I think that's a good point too. I sometimes wonder if my ex used his child as a reason not to get married. At 10 years old, the child was still co-sleeping with the dad, and my ex would make the excuse that we couldn't get married until his kid could sleep in his own bed (which I agreed with). But then my ex would never try to get his kid to sleep in his own bed. So it made me wonder if he just used his son as an easy excuse. It was just such a ridiculous situation.

 

Also, my ex said he was holding off on proposing to me because his son wasn't ready. I didn't realize his son was the one who was making those decisions :eek: But then again, I feel that he may have used his son as a convenient excuse. My ex did marry another woman, and I have a mutual friend with his wife. The mutual friend told me that my ex was regretful with how some things had gone down, mainly with his son deciding we shouldn't get married. So who knows the real story.

Posted
I think the phrase, "my kids always comes first," is something people like to throw around, but I've never witnessed it being true in all senses. I'm like, really, in all situations, your kids come first? I also don't think it's a very good message to send to a kid that they come first, no matter what. I think that men, especially, might tack that phrase onto a dating profile because they like they way it sounds. A lot of women, myself included, are attracted to men who are good fathers. But I'd want to dig a little deeper and find out what the guy means by, "my kids always come first." Does that mean that if you've planned a night out with your partner, but your kid wants you to stay home with them, you agree and stay with your kid? Because if you really do put your kids first in all instances, you would have to cancel the date.

.

 

OMG I so agree!
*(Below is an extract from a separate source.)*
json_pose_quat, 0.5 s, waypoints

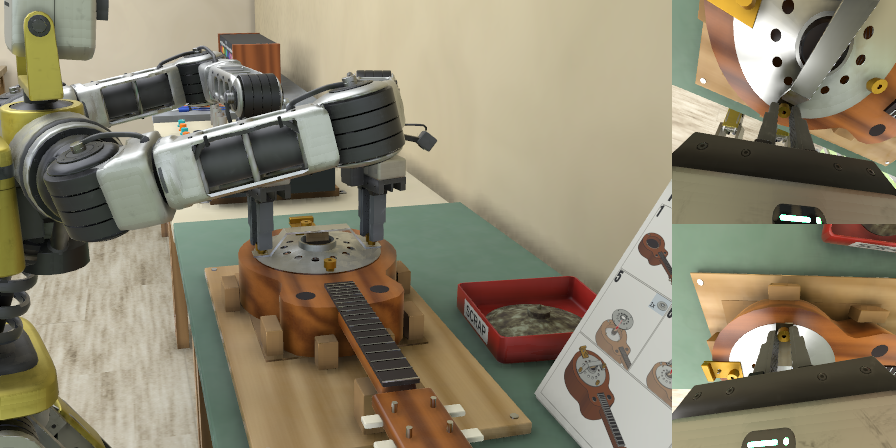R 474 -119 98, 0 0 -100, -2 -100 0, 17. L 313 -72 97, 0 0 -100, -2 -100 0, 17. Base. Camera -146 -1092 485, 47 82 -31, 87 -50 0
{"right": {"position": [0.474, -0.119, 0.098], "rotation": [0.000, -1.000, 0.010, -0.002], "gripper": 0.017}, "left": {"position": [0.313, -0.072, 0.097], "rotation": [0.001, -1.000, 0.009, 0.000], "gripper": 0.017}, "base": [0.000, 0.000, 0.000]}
It's like they put that on their profile as code for "if something better comes up and I want to cancel.... I am gonna blame it on my kid and you need to understand without giving me shyt."

 

Basically, they're covering their ass.

  • Like 1
Posted
I think that's a good point too. I sometimes wonder if my ex used his child as a reason not to get married. At 10 years old, the child was still co-sleeping with the dad, and my ex would make the excuse that we couldn't get married until his kid could sleep in his own bed (which I agreed with). But then my ex would never try to get his kid to sleep in his own bed. So it made me wonder if he just used his son as an easy excuse. It was just such a ridiculous situation.

 

Also, my ex said he was holding off on proposing to me because his son wasn't ready. I didn't realize his son was the one who was making those decisions :eek: But then again, I feel that he may have used his son as a convenient excuse. My ex did marry another woman, and I have a mutual friend with his wife. The mutual friend told me that my ex was regretful with how some things had gone down, mainly with his son deciding we shouldn't get married. So who knows the real story.

 

Jeepers my daughter was in her own bed, in her own room when she was 2.

 

Before that, a crib in our room until she was 6 months old, then a crib in her room until she was two. We started with a low, single mattress so she didn't fall far out of bed if she fell (she didn't, which is a miracle because she sleeps like a Rock Star on stage.)

 

In the last year she's done way more co-sleeping with me because, well, I'm pregnant with number 2, and often exhausted and asleep before her bed time now. So my husband watches her until bed time and she crawks in with me, which I don't 'mind' but I know she's totally capable of sleeping on her own.

 

There is no reason at all that a TEN YEAR OLD CAN'T sleep by themselves. That just sounds so unhealthy.

 

I like to co-sleep with my daughter currently, but certainly not as a kind of 'mandatory' thing. I wake up in the night sometimes and rub her back a little bit in her sleep. Last night was cute, I awoke about 4 a.m. to her rubbing my back with her little hands. I had no idea she even really knew that I did that.

Posted (edited)

Well ill speak from a single father's perspective.

 

I think having my son in my life has taught me how to be patient, how to love and how to put others before myself. I think those qualities alone make me stand out among my single guy peers.

 

My girlfriend now always comments that she never considered dating a guy with kids, but that she feels such a drastic difference with me than guys she typically dates who are not fathers. She has commented numerous times how generous, caring and kind I am compared to anyone else she has dated. How I put her first and take the time to listen and make rational decisions. wasn't like that before I had a son. Not at all. Having my son made me into that person because I had to do it for him.

 

So in my humble opinion, single parents are not bad partners, they can be much better partners. As long as they are good parents and know how to manage their time. I have told my girlfriend many times that I fully intend to love her as much as I love my son. It isn't a my son comes first mentality with us. They both come first, and are equally important to my life and I make sure they both know it every day.

 

 

Bad partners are going to be bad partners, kids or no kids. Those of us who are good partners, kids can make us into even better partners because it teaches us all of those things I mentioned above.

Edited by WhirlwindGuy
  • Like 2
Posted

So in my humble opinion, single parents are not bad partners,

 

No-one said they were, that wasn't actually the subject of the thread.

Posted

From reading through, there were a couple that alluded to it.

  • Author
Posted
No-one said they were, that wasn't actually the subject of the thread.

 

Right, it wasn't the subject of the thread, but if you look at it from the single parents = bad partners perspective, it would indicate low self-worth for the person who's willingly entering into a relationship with this "bad" partner. I reckon that's one way to tie it all back together. :)

  • Like 3
Posted
Thanks for the input, MrDuck! You make some valid points, and the fact that you were there in a huge way for your son is very attractive to most women. Just curious, though - what is your relationship status now? How often do you run into women who can't handle the fact that you have a son?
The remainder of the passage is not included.